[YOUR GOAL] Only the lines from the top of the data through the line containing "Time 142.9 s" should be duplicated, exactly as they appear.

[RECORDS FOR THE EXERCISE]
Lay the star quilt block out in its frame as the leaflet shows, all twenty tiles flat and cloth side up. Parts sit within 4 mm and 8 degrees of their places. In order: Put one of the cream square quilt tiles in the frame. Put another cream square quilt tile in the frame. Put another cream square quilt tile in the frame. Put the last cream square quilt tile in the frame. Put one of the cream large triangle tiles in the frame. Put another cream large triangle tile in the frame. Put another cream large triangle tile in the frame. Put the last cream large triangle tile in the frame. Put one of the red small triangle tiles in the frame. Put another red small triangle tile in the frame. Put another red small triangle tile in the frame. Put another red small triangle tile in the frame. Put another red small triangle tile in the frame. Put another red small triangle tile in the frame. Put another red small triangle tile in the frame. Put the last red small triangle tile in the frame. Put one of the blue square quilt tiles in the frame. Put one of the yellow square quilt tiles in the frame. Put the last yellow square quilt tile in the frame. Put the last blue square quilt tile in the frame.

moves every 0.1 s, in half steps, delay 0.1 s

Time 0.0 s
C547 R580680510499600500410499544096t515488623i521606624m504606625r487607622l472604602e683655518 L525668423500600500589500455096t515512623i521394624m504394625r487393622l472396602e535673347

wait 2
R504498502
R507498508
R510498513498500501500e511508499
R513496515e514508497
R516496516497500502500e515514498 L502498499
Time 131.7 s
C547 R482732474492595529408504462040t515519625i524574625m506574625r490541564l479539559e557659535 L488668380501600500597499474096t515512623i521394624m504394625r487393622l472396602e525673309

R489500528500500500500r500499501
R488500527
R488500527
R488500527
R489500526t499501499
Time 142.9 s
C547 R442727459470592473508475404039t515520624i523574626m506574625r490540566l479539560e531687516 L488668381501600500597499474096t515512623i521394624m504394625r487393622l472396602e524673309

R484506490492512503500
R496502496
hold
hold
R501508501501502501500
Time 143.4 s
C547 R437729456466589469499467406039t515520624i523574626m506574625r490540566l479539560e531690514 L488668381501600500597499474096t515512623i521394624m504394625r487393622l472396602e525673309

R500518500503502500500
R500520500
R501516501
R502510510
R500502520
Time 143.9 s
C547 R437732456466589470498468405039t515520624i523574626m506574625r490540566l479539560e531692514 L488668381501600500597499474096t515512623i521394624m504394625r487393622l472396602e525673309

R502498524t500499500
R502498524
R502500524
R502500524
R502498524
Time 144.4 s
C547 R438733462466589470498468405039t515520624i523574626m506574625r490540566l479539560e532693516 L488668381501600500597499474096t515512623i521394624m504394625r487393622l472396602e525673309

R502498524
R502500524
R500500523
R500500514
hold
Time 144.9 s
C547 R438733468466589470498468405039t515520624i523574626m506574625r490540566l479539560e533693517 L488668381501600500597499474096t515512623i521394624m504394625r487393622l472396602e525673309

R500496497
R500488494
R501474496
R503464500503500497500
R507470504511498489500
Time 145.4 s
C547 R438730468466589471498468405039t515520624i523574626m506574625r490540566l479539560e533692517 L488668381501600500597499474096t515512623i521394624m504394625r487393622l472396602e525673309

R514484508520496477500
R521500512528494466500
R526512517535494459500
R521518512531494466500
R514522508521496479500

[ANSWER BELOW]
Lay the star quilt block out in its frame as the leaflet shows, all twenty tiles flat and cloth side up. Parts sit within 4 mm and 8 degrees of their places. In order: Put one of the cream square quilt tiles in the frame. Put another cream square quilt tile in the frame. Put another cream square quilt tile in the frame. Put the last cream square quilt tile in the frame. Put one of the cream large triangle tiles in the frame. Put another cream large triangle tile in the frame. Put another cream large triangle tile in the frame. Put the last cream large triangle tile in the frame. Put one of the red small triangle tiles in the frame. Put another red small triangle tile in the frame. Put another red small triangle tile in the frame. Put another red small triangle tile in the frame. Put another red small triangle tile in the frame. Put another red small triangle tile in the frame. Put another red small triangle tile in the frame. Put the last red small triangle tile in the frame. Put one of the blue square quilt tiles in the frame. Put one of the yellow square quilt tiles in the frame. Put the last yellow square quilt tile in the frame. Put the last blue square quilt tile in the frame.

moves every 0.1 s, in half steps, delay 0.1 s

Time 0.0 s
C547 R580680510499600500410499544096t515488623i521606624m504606625r487607622l472604602e683655518 L525668423500600500589500455096t515512623i521394624m504394625r487393622l472396602e535673347

wait 2
R504498502
R507498508
R510498513498500501500e511508499
R513496515e514508497
R516496516497500502500e515514498 L502498499
Time 131.7 s
C547 R482732474492595529408504462040t515519625i524574625m506574625r490541564l479539559e557659535 L488668380501600500597499474096t515512623i521394624m504394625r487393622l472396602e525673309

R489500528500500500500r500499501
R488500527
R488500527
R488500527
R489500526t499501499
Time 142.9 s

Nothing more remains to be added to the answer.